Only startUrl required, for example this could be the main page: https://www.webdesignernews.com, some of the pagination pages: https://www.webdesignernews.com/page/2 or some specific section: https://www.webdesignernews.com/category/apps or https://www.webdesignernews.com/category/apps/page/3

wayToScrape can be old or new, by default old. If, for example, the starting link is on the third page (https://webdesignernews.com/page/3 for example), then scraper will scrape third page, fourth page, fifth and so on, until pagination or maxRequestsPerCrawl limit ends. But if the wayToScrape is new - third, second and first pages will be scraped. So you decide which way actor will work.

Apify use

This actor is published in Apify library: https://apify.com/ganevru/webdesignernews-scraper.

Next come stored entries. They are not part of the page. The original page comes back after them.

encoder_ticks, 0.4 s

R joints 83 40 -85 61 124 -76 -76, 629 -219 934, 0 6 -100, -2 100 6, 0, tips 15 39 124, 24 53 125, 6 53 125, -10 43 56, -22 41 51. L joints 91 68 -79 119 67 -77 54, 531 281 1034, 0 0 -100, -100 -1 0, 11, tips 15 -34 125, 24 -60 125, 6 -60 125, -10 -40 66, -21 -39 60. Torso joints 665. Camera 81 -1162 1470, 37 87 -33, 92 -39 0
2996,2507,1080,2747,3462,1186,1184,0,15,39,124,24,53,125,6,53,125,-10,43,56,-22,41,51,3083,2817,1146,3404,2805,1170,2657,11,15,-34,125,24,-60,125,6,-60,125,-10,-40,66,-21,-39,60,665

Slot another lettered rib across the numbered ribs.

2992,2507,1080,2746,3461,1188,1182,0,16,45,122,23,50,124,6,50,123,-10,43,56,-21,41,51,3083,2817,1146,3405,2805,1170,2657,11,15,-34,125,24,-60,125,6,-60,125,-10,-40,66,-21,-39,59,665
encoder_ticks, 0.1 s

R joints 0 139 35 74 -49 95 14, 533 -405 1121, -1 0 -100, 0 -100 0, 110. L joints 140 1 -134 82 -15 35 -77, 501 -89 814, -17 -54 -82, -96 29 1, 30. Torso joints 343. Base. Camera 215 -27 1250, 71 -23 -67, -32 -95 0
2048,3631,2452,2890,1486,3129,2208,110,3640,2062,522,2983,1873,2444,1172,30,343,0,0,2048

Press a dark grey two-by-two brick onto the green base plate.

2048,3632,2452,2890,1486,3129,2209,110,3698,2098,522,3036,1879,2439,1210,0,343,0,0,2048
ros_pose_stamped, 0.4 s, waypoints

How to run actor in Apify: how to run section

Local use

It is not necessary to use the apify.com service to use actor. Copy this repository and install node dependencies, for example, this way:

git clone git@github.com:Ganevru/actor-webdesignernews-scraper.git
cd actor-webdesignernews-scraper
npm install

Create in the root of project: apify_storage/key_value_stores/default/INPUT.json

In INPUT.json, write your settings, for example:

{
  "startUrl": "https://webdesignernews.com/page/3",
  "wayToScrape": "old",
  "maxRequestsPerCrawl": 3,
  "maxRequestRetries": 3,
  "maxConcurrency": 3,
  "liveView": true,
  "proxyConfiguration": {
    "useApifyProxy": false
  }
}

Start scrapping with command:

npm run local-start

Or, if you need a clean start:

npm run local-start-fresh

This will remove the results of all previous launches!

The result of the launch will be in apify_storage/datasets/default

It will be something like this:

{
  "title": "AMP Pages Fundamentally Changing How the Web Works",
  "vote": 47,
  "thumb": "https://webdesignernews.s3.amazonaws.com/post_images/2657750/vlcsnap-2019-04-17-00h58m00s057-728x407-1d95-140x112.jpg",
  "link": "https://www.webdesignernews.com/redirect/id/2657750",
  "source": "androidpolice.com",
  "date": "2 days ago",
  "requestUrl": "https://webdesignernews.com/page/3"
}
{
  "title": "Managing Complexity",
  "vote": 71,
  "thumb": "https://webdesignernews.s3.amazonaws.com/post_images/2657412/1*RiHC2-4TI3SKYnw4TCSbrg-f33b-140x112.jpeg",
  "link": "https://www.webdesignernews.com/redirect/id/2657412",
  "source": "uxdesign.cc",
  "date": "4 days ago",
  "requestUrl": "https://webdesignernews.com/page/4"
}
{
  "title": "The Psychology of Pricing",
  "vote": 111,
  "thumb": "https://webdesignernews.s3.amazonaws.com/post_images/2659276/price-comparison-old-ug-e5f2-140x112.png",
  "link": "https://www.webdesignernews.com/redirect/id/2659276",
  "source": "quicksprout.com",
  "date": "2 days ago",
  "requestUrl": "https://webdesignernews.com/page/3"
}